The unofficial motto of business school students has long been "Learn, earn, and return"--learn how to be successful in the corporate world, use that knowledge to make boatloads of money, and then turn a portion of your wealth over to charity. But a new generation of B-school students and recent graduates are redefining the step-by-step model by doing all the steps at once. Sure, they aspire to monetary success, but working for the greater good is just as vital. Social entrepreneurship--the use of innovative business ideas and earned income to address social problems--lets them do both.
"In the past, there's been the assumption that you either make money or make a positive social contribution," says Murray Low, executive director of the Lang Entrepreneurship Center at Columbia Business School. "Creating a positive social impact is not incompatible with profitability. We specifically look at how you can start an enterprise that addresses a social issue but that is financially self-sustaining." At Duke, Fuqua also finds itself on an exciting cusp, working within a relatively new field that doesn't yet have a lot of "theory, rigorous research, or empirical evidence to support it," says Beth Anderson, lecturer and managing director for the school's Center for the Advancement of Social Entrepreneurship. This gives teachers and students freedom to figure things out for themselves and develop their own enterprises. Social entrepreneurs come in to discuss the process with students, "from identifying attractive opportunities to mobilizing resources to developing strategies and building organizations for lasting impact," Anderson says.
Two of the most successful and oft-cited social ventures are the Grameen Bank in Bangladesh and Chicago-based ShoreBank. Grameen revolutionized the concept of microcredit by awarding millions of $200-or-less, low-interest, high-payback loans to impoverished Bangladeshi women starting in the 1970s.

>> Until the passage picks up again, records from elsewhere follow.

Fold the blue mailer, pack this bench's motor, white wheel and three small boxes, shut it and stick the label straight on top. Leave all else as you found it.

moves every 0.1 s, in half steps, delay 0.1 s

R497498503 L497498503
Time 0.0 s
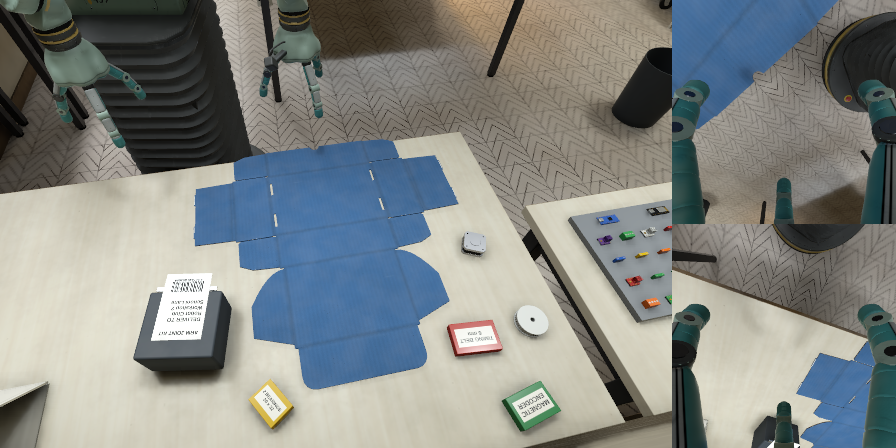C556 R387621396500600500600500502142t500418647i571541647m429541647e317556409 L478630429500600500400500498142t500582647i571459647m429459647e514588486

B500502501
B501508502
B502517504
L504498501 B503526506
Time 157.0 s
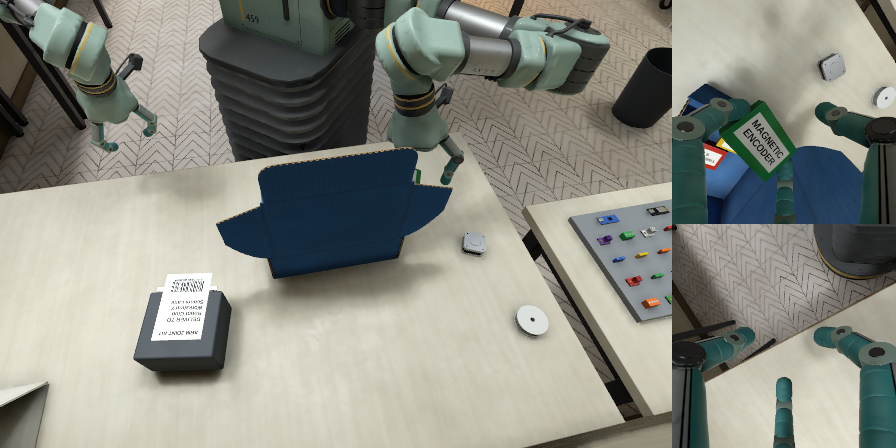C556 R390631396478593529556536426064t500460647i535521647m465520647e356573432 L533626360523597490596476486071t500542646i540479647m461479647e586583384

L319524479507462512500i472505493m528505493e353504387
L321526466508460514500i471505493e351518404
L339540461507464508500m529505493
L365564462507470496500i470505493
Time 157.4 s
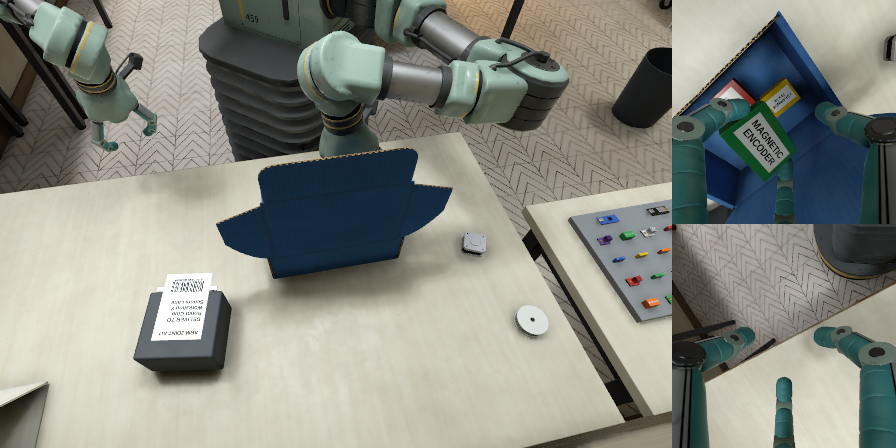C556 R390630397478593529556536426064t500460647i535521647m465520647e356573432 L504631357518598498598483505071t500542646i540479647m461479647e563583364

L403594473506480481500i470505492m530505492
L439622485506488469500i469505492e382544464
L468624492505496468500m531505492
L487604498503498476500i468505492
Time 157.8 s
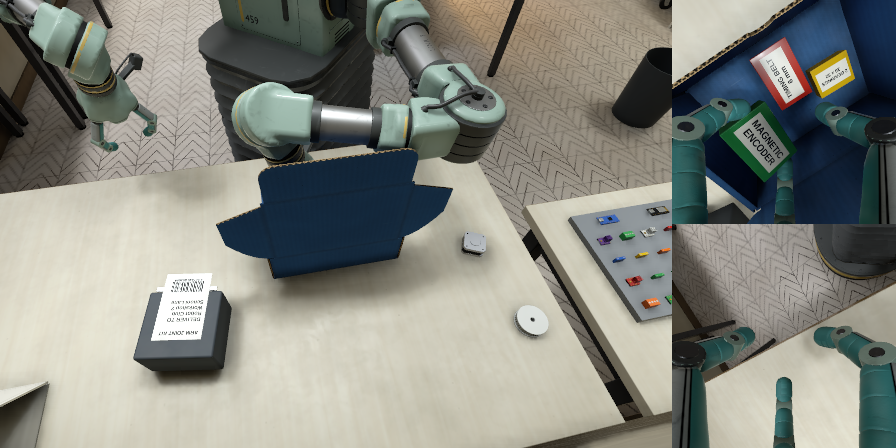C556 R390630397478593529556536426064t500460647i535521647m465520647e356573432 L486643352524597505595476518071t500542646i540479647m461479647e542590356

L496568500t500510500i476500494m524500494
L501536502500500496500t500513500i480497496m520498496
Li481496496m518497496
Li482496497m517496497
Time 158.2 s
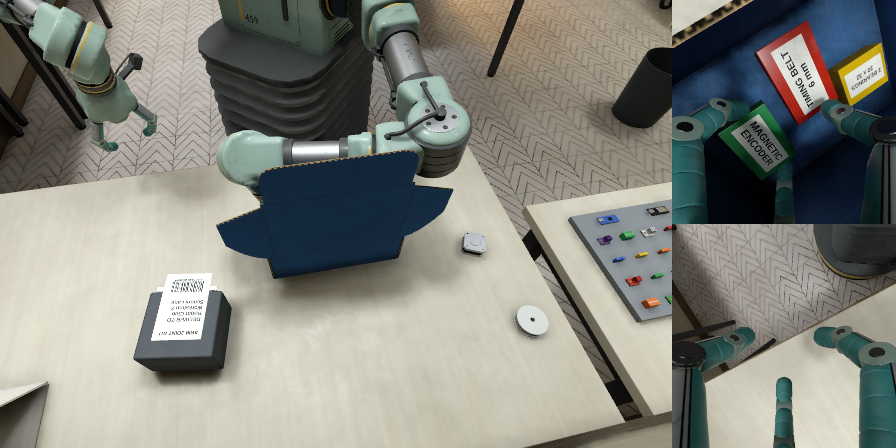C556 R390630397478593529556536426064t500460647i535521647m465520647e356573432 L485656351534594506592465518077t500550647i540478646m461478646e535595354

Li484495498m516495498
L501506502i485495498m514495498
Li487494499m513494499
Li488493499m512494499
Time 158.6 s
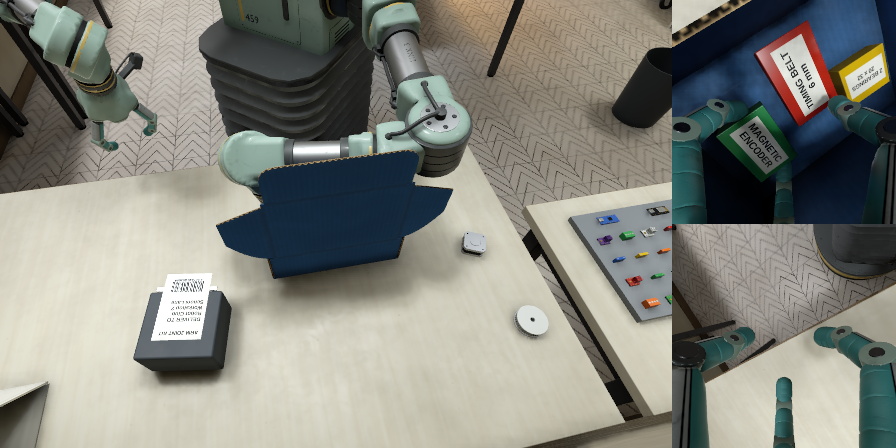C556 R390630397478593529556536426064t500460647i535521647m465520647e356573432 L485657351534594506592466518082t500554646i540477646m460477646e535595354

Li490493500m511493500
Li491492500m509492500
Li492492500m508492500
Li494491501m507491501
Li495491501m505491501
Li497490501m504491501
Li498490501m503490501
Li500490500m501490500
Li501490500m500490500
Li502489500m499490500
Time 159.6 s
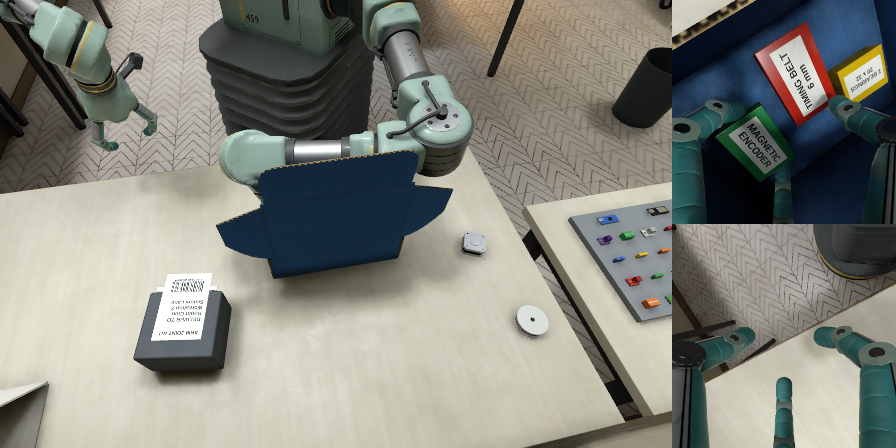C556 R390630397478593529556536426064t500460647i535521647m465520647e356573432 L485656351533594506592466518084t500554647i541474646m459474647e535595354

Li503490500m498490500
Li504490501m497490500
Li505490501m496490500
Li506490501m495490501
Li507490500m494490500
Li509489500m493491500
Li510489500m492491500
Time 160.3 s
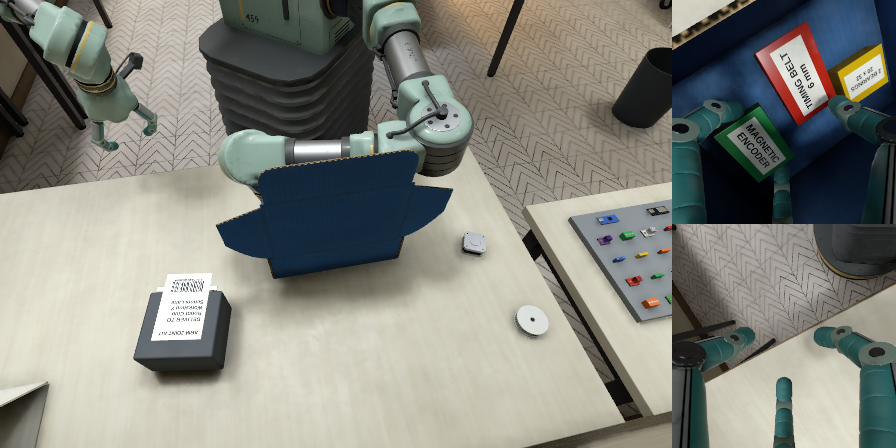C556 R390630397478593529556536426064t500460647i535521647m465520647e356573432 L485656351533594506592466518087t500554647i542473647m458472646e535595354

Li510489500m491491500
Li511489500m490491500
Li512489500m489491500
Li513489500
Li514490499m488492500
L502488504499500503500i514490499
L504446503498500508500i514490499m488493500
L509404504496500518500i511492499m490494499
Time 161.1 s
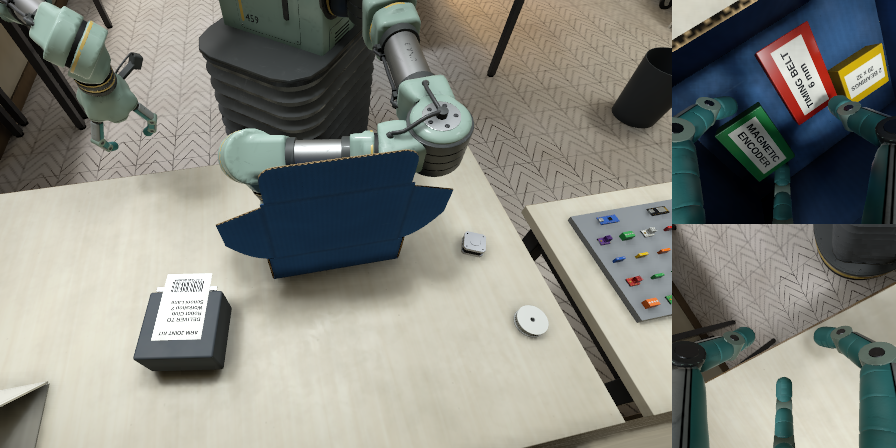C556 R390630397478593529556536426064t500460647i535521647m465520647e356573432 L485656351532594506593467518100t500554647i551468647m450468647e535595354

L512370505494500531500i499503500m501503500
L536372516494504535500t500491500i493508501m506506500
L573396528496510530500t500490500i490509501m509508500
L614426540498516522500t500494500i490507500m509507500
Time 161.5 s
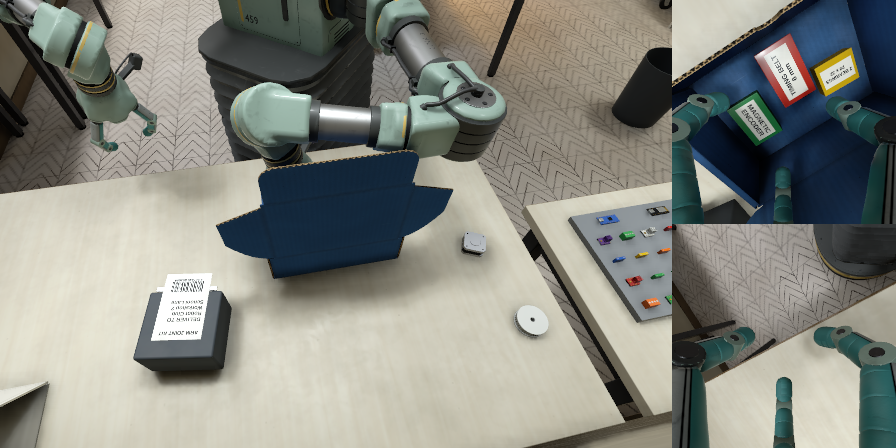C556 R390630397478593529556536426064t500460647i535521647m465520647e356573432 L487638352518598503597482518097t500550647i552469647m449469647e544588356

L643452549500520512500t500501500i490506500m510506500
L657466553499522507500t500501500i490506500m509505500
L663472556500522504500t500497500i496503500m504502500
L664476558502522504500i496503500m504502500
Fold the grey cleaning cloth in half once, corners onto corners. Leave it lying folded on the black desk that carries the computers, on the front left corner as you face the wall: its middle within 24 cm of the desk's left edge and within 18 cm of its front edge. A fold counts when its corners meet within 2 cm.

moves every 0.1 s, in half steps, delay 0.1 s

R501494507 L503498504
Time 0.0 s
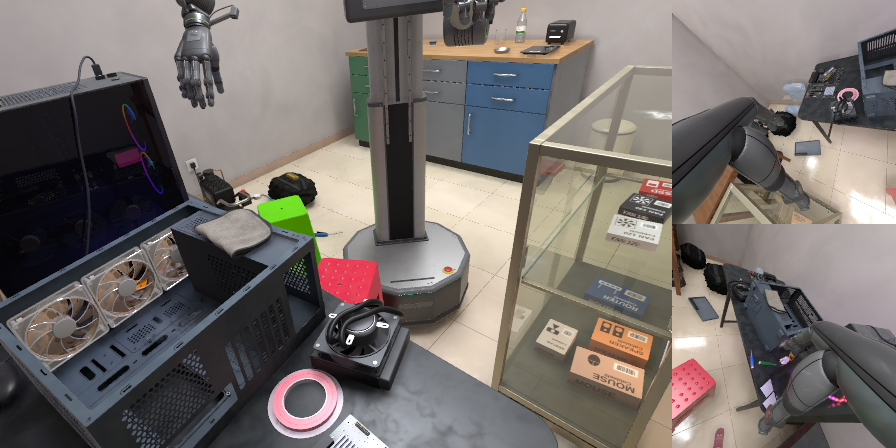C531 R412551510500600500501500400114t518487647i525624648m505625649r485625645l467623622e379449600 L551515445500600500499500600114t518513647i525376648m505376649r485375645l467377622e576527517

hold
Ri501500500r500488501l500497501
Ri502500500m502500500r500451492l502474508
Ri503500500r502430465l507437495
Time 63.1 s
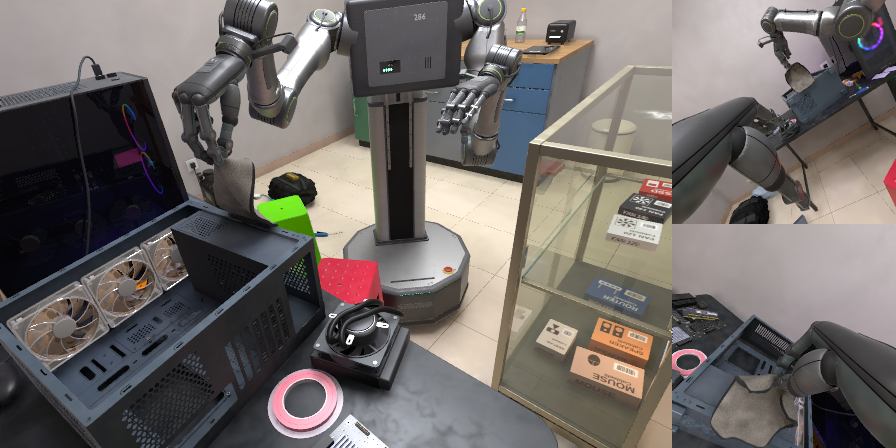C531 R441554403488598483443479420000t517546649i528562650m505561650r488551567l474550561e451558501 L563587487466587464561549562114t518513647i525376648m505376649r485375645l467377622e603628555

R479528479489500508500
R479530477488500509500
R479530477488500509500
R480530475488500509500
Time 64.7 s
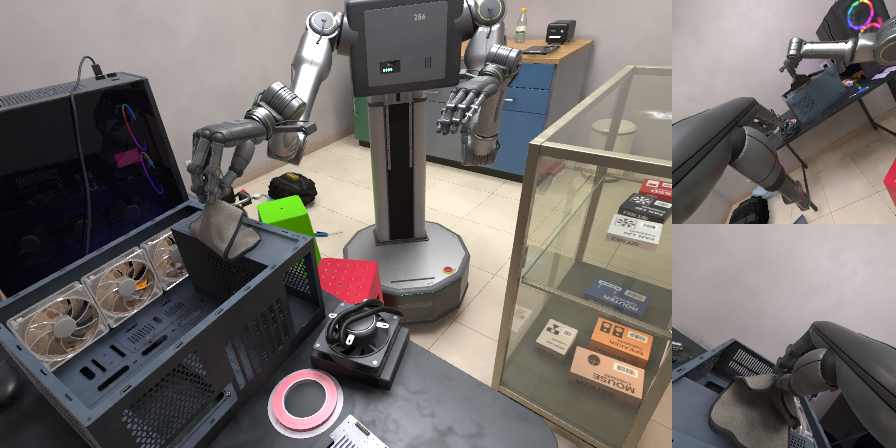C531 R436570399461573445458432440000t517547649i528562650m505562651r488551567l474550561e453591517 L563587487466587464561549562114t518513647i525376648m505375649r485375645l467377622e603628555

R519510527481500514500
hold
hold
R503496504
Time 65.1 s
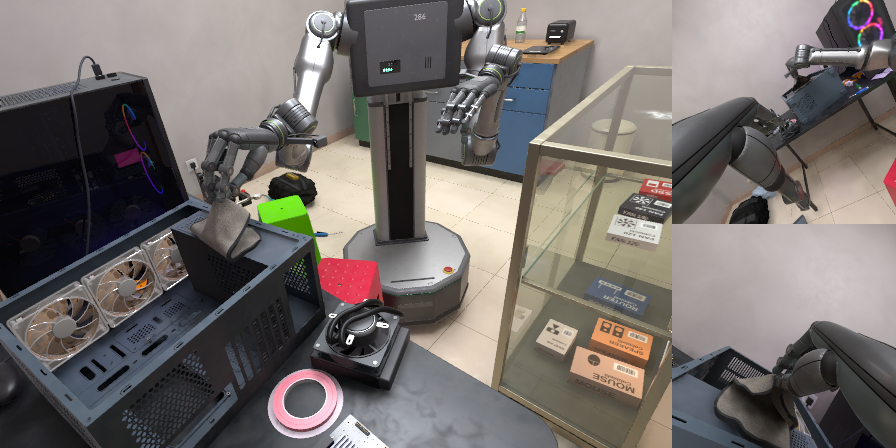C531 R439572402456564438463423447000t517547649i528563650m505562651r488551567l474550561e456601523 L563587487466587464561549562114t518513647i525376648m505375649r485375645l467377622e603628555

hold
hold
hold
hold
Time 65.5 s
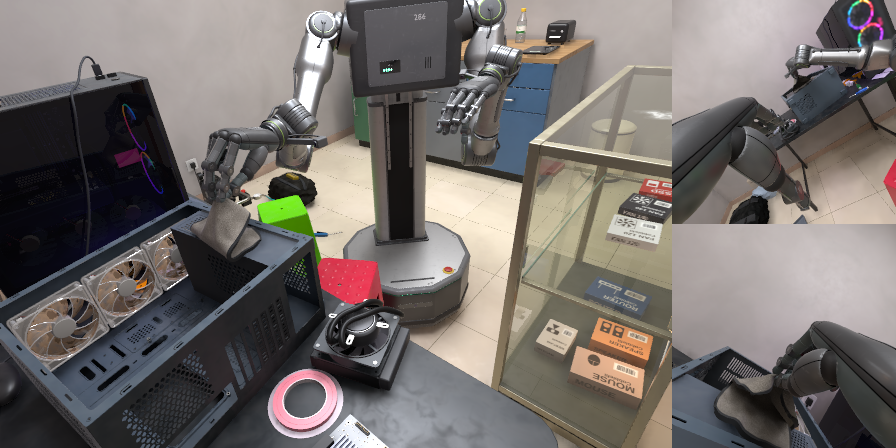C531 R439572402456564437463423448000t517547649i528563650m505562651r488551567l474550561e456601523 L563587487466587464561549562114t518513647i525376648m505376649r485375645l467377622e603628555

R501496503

ShoreBank set up the first community development bank in the U.S. in 1973, and has provided $1.7 billion in loans since then to low-income families and businesses in underdeveloped neighborhoods in cities including Chicago, Detroit, and Cleveland.
The impact of Grameen and ShoreBank inspires and encourages young social entrepreneurs like Jason Franklin, a graduate of the Robert J. Milano Graduate School of Management and Urban Policy at New School University, who learned how to put together a community development deal in his school's Community Development Finance Lab. This helped him to set up IAM LLC, a company that cleans up contamination and develops commercial and community spaces in inner-city neighborhoods. "I wouldn't be doing this if all I could do was make a living," Franklin says. "I can pay my bills and go to sleep at night knowing I'm doing something worthwhile beyond that. It's a lucky place to be."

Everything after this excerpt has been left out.